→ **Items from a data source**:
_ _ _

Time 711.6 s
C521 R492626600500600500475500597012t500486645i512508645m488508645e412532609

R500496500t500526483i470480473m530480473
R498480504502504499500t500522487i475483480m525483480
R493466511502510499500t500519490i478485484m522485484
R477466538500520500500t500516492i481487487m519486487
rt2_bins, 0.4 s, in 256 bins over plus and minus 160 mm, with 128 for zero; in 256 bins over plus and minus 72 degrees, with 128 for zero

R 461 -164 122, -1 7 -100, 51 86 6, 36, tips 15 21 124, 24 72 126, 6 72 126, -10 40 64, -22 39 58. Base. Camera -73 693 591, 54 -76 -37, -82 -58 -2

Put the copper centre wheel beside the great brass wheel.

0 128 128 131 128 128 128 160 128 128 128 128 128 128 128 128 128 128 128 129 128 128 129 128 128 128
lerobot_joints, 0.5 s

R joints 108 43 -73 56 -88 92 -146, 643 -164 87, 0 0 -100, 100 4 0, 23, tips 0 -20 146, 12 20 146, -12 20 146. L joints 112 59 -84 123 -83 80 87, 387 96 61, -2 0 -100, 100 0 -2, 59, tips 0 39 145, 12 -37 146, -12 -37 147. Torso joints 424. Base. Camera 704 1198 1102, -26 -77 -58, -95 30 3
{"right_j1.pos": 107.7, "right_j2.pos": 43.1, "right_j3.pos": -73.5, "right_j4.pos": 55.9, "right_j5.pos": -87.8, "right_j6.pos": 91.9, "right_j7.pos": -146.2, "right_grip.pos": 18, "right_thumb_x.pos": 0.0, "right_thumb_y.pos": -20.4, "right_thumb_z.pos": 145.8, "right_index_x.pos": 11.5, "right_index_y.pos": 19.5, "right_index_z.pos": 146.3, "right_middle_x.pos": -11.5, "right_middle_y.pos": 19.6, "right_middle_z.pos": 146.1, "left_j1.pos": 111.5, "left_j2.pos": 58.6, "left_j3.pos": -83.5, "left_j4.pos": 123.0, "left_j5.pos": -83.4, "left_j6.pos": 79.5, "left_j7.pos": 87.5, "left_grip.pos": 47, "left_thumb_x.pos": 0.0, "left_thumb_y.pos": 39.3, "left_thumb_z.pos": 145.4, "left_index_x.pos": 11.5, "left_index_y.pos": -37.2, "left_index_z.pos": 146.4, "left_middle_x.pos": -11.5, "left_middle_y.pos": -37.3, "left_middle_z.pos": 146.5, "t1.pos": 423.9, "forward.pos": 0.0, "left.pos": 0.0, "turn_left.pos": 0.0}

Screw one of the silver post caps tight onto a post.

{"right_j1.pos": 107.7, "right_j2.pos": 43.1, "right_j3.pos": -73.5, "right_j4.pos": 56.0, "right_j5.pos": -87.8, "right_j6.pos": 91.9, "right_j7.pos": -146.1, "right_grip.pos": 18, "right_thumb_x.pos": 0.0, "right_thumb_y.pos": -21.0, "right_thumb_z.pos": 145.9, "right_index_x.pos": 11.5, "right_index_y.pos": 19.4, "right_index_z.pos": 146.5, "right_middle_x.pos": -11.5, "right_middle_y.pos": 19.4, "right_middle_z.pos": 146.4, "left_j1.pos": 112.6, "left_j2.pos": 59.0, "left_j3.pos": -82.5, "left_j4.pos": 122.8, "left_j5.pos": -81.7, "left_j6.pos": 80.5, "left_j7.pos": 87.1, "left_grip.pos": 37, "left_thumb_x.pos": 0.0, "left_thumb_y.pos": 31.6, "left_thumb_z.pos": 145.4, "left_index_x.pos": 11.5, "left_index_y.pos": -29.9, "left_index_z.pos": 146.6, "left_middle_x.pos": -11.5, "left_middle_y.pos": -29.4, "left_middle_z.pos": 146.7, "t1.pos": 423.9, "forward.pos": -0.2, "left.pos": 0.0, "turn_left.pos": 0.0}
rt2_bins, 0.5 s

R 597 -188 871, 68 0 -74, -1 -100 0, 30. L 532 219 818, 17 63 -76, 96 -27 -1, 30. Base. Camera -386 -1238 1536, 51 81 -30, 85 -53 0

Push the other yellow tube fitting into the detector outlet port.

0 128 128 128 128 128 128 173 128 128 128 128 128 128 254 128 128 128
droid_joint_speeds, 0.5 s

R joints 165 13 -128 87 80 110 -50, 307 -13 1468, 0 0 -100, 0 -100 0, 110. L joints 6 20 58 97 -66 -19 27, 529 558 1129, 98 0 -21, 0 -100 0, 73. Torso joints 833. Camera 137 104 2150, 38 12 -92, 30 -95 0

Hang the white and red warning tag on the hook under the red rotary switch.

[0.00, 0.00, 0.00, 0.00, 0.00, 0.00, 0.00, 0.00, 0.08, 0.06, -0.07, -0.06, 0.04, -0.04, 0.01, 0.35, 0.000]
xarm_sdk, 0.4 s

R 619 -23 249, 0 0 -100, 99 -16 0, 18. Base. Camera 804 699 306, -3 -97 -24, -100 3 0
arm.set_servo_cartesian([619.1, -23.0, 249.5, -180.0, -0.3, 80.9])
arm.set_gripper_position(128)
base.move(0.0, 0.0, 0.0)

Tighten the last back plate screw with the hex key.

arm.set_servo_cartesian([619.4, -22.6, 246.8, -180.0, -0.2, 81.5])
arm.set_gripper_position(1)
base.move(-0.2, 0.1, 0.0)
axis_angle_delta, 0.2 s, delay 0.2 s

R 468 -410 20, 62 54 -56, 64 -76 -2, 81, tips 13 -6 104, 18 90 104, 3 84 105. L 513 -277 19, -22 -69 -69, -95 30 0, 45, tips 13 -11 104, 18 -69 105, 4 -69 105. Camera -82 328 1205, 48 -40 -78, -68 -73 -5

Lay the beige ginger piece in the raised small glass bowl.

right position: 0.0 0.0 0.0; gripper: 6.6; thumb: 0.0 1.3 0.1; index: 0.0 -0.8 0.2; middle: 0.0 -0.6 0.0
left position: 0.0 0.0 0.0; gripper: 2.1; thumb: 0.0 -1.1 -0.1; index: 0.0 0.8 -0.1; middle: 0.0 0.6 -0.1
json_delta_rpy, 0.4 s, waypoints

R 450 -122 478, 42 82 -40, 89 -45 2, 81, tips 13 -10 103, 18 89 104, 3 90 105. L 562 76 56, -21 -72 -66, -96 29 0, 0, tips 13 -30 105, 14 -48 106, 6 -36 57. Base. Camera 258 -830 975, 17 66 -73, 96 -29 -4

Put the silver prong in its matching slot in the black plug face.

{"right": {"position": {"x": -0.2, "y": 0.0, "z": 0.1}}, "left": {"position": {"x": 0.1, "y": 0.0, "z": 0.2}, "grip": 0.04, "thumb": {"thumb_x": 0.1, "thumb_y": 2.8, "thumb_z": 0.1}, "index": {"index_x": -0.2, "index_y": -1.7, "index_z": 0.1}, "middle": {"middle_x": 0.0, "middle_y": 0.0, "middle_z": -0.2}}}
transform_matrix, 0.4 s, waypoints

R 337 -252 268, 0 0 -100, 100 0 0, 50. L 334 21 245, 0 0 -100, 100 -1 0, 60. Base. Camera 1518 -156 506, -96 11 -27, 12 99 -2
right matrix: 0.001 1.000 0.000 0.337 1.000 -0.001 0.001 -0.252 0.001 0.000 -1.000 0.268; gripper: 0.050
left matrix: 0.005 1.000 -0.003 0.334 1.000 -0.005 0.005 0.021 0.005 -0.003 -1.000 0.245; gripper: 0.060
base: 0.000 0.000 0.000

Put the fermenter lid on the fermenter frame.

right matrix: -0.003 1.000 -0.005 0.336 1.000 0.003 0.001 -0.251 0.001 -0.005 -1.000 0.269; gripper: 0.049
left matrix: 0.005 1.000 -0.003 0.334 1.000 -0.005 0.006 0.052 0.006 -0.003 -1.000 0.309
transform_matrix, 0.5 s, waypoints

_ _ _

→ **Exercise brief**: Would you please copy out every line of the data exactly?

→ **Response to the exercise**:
Time 711.6 s
C521 R492626600500600500475500597012t500486645i512508645m488508645e412532609

R500496500t500526483i470480473m530480473
R498480504502504499500t500522487i475483480m525483480
R493466511502510499500t500519490i478485484m522485484
R477466538500520500500t500516492i481487487m519486487
rt2_bins, 0.4 s, in 256 bins over plus and minus 160 mm, with 128 for zero; in 256 bins over plus and minus 72 degrees, with 128 for zero

R 461 -164 122, -1 7 -100, 51 86 6, 36, tips 15 21 124, 24 72 126, 6 72 126, -10 40 64, -22 39 58. Base. Camera -73 693 591, 54 -76 -37, -82 -58 -2

Put the copper centre wheel beside the great brass wheel.

0 128 128 131 128 128 128 160 128 128 128 128 128 128 128 128 128 128 128 129 128 128 129 128 128 128
lerobot_joints, 0.5 s

R joints 108 43 -73 56 -88 92 -146, 643 -164 87, 0 0 -100, 100 4 0, 23, tips 0 -20 146, 12 20 146, -12 20 146. L joints 112 59 -84 123 -83 80 87, 387 96 61, -2 0 -100, 100 0 -2, 59, tips 0 39 145, 12 -37 146, -12 -37 147. Torso joints 424. Base. Camera 704 1198 1102, -26 -77 -58, -95 30 3
{"right_j1.pos": 107.7, "right_j2.pos": 43.1, "right_j3.pos": -73.5, "right_j4.pos": 55.9, "right_j5.pos": -87.8, "right_j6.pos": 91.9, "right_j7.pos": -146.2, "right_grip.pos": 18, "right_thumb_x.pos": 0.0, "right_thumb_y.pos": -20.4, "right_thumb_z.pos": 145.8, "right_index_x.pos": 11.5, "right_index_y.pos": 19.5, "right_index_z.pos": 146.3, "right_middle_x.pos": -11.5, "right_middle_y.pos": 19.6, "right_middle_z.pos": 146.1, "left_j1.pos": 111.5, "left_j2.pos": 58.6, "left_j3.pos": -83.5, "left_j4.pos": 123.0, "left_j5.pos": -83.4, "left_j6.pos": 79.5, "left_j7.pos": 87.5, "left_grip.pos": 47, "left_thumb_x.pos": 0.0, "left_thumb_y.pos": 39.3, "left_thumb_z.pos": 145.4, "left_index_x.pos": 11.5, "left_index_y.pos": -37.2, "left_index_z.pos": 146.4, "left_middle_x.pos": -11.5, "left_middle_y.pos": -37.3, "left_middle_z.pos": 146.5, "t1.pos": 423.9, "forward.pos": 0.0, "left.pos": 0.0, "turn_left.pos": 0.0}

Screw one of the silver post caps tight onto a post.

{"right_j1.pos": 107.7, "right_j2.pos": 43.1, "right_j3.pos": -73.5, "right_j4.pos": 56.0, "right_j5.pos": -87.8, "right_j6.pos": 91.9, "right_j7.pos": -146.1, "right_grip.pos": 18, "right_thumb_x.pos": 0.0, "right_thumb_y.pos": -21.0, "right_thumb_z.pos": 145.9, "right_index_x.pos": 11.5, "right_index_y.pos": 19.4, "right_index_z.pos": 146.5, "right_middle_x.pos": -11.5, "right_middle_y.pos": 19.4, "right_middle_z.pos": 146.4, "left_j1.pos": 112.6, "left_j2.pos": 59.0, "left_j3.pos": -82.5, "left_j4.pos": 122.8, "left_j5.pos": -81.7, "left_j6.pos": 80.5, "left_j7.pos": 87.1, "left_grip.pos": 37, "left_thumb_x.pos": 0.0, "left_thumb_y.pos": 31.6, "left_thumb_z.pos": 145.4, "left_index_x.pos": 11.5, "left_index_y.pos": -29.9, "left_index_z.pos": 146.6, "left_middle_x.pos": -11.5, "left_middle_y.pos": -29.4, "left_middle_z.pos": 146.7, "t1.pos": 423.9, "forward.pos": -0.2, "left.pos": 0.0, "turn_left.pos": 0.0}
rt2_bins, 0.5 s

R 597 -188 871, 68 0 -74, -1 -100 0, 30. L 532 219 818, 17 63 -76, 96 -27 -1, 30. Base. Camera -386 -1238 1536, 51 81 -30, 85 -53 0

Push the other yellow tube fitting into the detector outlet port.

0 128 128 128 128 128 128 173 128 128 128 128 128 128 254 128 128 128
droid_joint_speeds, 0.5 s

R joints 165 13 -128 87 80 110 -50, 307 -13 1468, 0 0 -100, 0 -100 0, 110. L joints 6 20 58 97 -66 -19 27, 529 558 1129, 98 0 -21, 0 -100 0, 73. Torso joints 833. Camera 137 104 2150, 38 12 -92, 30 -95 0

Hang the white and red warning tag on the hook under the red rotary switch.

[0.00, 0.00, 0.00, 0.00, 0.00, 0.00, 0.00, 0.00, 0.08, 0.06, -0.07, -0.06, 0.04, -0.04, 0.01, 0.35, 0.000]
xarm_sdk, 0.4 s

R 619 -23 249, 0 0 -100, 99 -16 0, 18. Base. Camera 804 699 306, -3 -97 -24, -100 3 0
arm.set_servo_cartesian([619.1, -23.0, 249.5, -180.0, -0.3, 80.9])
arm.set_gripper_position(128)
base.move(0.0, 0.0, 0.0)

Tighten the last back plate screw with the hex key.

arm.set_servo_cartesian([619.4, -22.6, 246.8, -180.0, -0.2, 81.5])
arm.set_gripper_position(1)
base.move(-0.2, 0.1, 0.0)
axis_angle_delta, 0.2 s, delay 0.2 s

R 468 -410 20, 62 54 -56, 64 -76 -2, 81, tips 13 -6 104, 18 90 104, 3 84 105. L 513 -277 19, -22 -69 -69, -95 30 0, 45, tips 13 -11 104, 18 -69 105, 4 -69 105. Camera -82 328 1205, 48 -40 -78, -68 -73 -5

Lay the beige ginger piece in the raised small glass bowl.

right position: 0.0 0.0 0.0; gripper: 6.6; thumb: 0.0 1.3 0.1; index: 0.0 -0.8 0.2; middle: 0.0 -0.6 0.0
left position: 0.0 0.0 0.0; gripper: 2.1; thumb: 0.0 -1.1 -0.1; index: 0.0 0.8 -0.1; middle: 0.0 0.6 -0.1
json_delta_rpy, 0.4 s, waypoints

R 450 -122 478, 42 82 -40, 89 -45 2, 81, tips 13 -10 103, 18 89 104, 3 90 105. L 562 76 56, -21 -72 -66, -96 29 0, 0, tips 13 -30 105, 14 -48 106, 6 -36 57. Base. Camera 258 -830 975, 17 66 -73, 96 -29 -4

Put the silver prong in its matching slot in the black plug face.

{"right": {"position": {"x": -0.2, "y": 0.0, "z": 0.1}}, "left": {"position": {"x": 0.1, "y": 0.0, "z": 0.2}, "grip": 0.04, "thumb": {"thumb_x": 0.1, "thumb_y": 2.8, "thumb_z": 0.1}, "index": {"index_x": -0.2, "index_y": -1.7, "index_z": 0.1}, "middle": {"middle_x": 0.0, "middle_y": 0.0, "middle_z": -0.2}}}
transform_matrix, 0.4 s, waypoints

R 337 -252 268, 0 0 -100, 100 0 0, 50. L 334 21 245, 0 0 -100, 100 -1 0, 60. Base. Camera 1518 -156 506, -96 11 -27, 12 99 -2
right matrix: 0.001 1.000 0.000 0.337 1.000 -0.001 0.001 -0.252 0.001 0.000 -1.000 0.268; gripper: 0.050
left matrix: 0.005 1.000 -0.003 0.334 1.000 -0.005 0.005 0.021 0.005 -0.003 -1.000 0.245; gripper: 0.060
base: 0.000 0.000 0.000

Put the fermenter lid on the fermenter frame.

right matrix: -0.003 1.000 -0.005 0.336 1.000 0.003 0.001 -0.251 0.001 -0.005 -1.000 0.269; gripper: 0.049
left matrix: 0.005 1.000 -0.003 0.334 1.000 -0.005 0.006 0.052 0.006 -0.003 -1.000 0.309
transform_matrix, 0.5 s, waypoints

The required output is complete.